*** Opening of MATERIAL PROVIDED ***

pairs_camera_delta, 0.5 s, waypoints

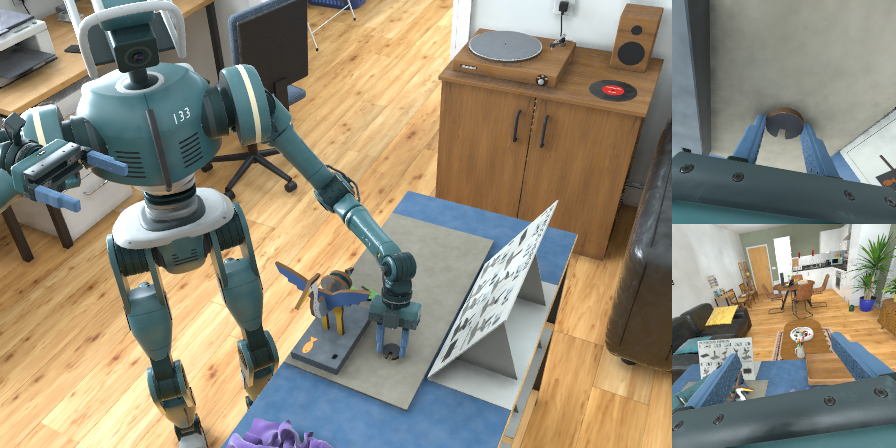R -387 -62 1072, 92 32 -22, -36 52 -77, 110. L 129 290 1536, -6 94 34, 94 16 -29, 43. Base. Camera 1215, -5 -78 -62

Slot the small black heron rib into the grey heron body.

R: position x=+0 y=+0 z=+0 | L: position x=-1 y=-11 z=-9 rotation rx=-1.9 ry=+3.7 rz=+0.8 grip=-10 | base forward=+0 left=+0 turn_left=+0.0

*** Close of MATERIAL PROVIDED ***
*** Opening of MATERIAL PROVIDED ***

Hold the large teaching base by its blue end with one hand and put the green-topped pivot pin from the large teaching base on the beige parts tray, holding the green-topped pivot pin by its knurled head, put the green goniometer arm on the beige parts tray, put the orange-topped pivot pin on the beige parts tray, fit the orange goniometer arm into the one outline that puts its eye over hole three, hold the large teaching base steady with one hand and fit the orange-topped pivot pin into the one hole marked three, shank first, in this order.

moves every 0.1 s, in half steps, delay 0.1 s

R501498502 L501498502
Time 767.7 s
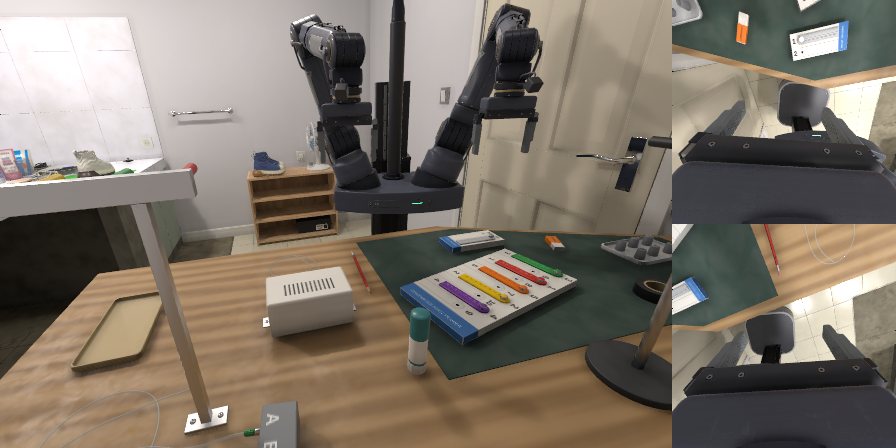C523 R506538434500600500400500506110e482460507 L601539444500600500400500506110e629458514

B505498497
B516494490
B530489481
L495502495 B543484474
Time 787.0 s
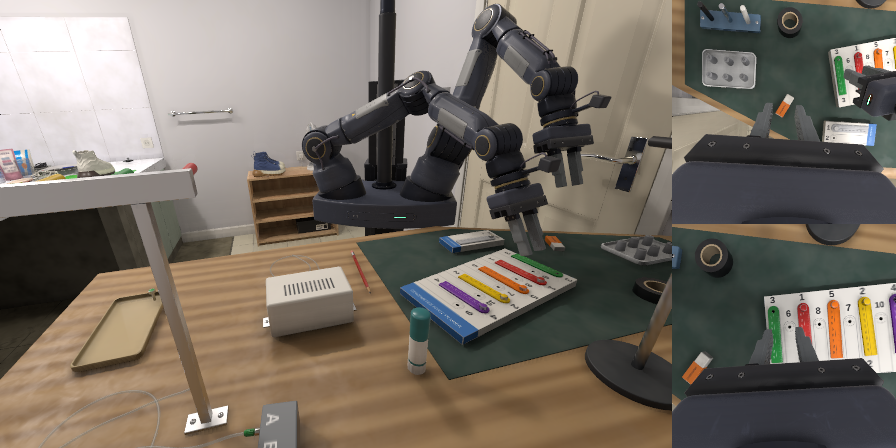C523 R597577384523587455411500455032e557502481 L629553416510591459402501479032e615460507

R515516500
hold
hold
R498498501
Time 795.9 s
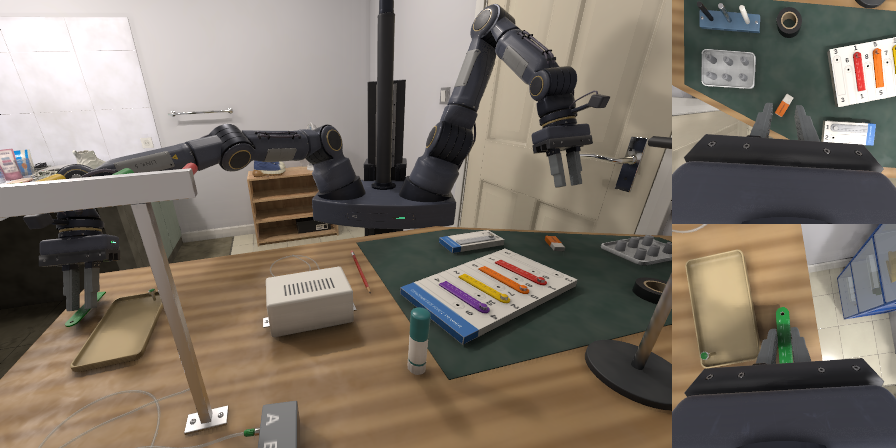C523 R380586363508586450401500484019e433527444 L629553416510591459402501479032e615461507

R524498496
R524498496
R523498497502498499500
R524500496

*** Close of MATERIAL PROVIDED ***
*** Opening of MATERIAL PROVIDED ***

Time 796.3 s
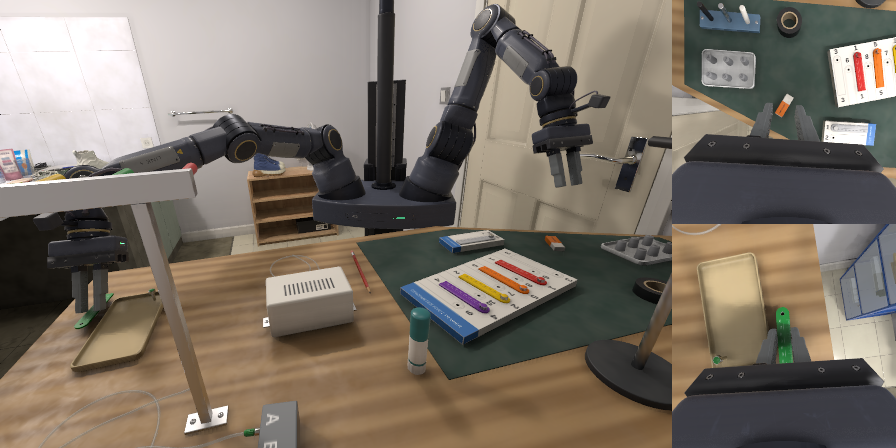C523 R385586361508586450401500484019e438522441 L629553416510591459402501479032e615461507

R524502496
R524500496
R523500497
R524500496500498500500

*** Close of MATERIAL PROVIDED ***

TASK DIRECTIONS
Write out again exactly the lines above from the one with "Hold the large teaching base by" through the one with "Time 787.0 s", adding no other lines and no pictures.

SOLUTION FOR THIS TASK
Hold the large teaching base by its blue end with one hand and put the green-topped pivot pin from the large teaching base on the beige parts tray, holding the green-topped pivot pin by its knurled head, put the green goniometer arm on the beige parts tray, put the orange-topped pivot pin on the beige parts tray, fit the orange goniometer arm into the one outline that puts its eye over hole three, hold the large teaching base steady with one hand and fit the orange-topped pivot pin into the one hole marked three, shank first, in this order.

moves every 0.1 s, in half steps, delay 0.1 s

R501498502 L501498502
Time 767.7 s
C523 R506538434500600500400500506110e482460507 L601539444500600500400500506110e629458514

B505498497
B516494490
B530489481
L495502495 B543484474
Time 787.0 s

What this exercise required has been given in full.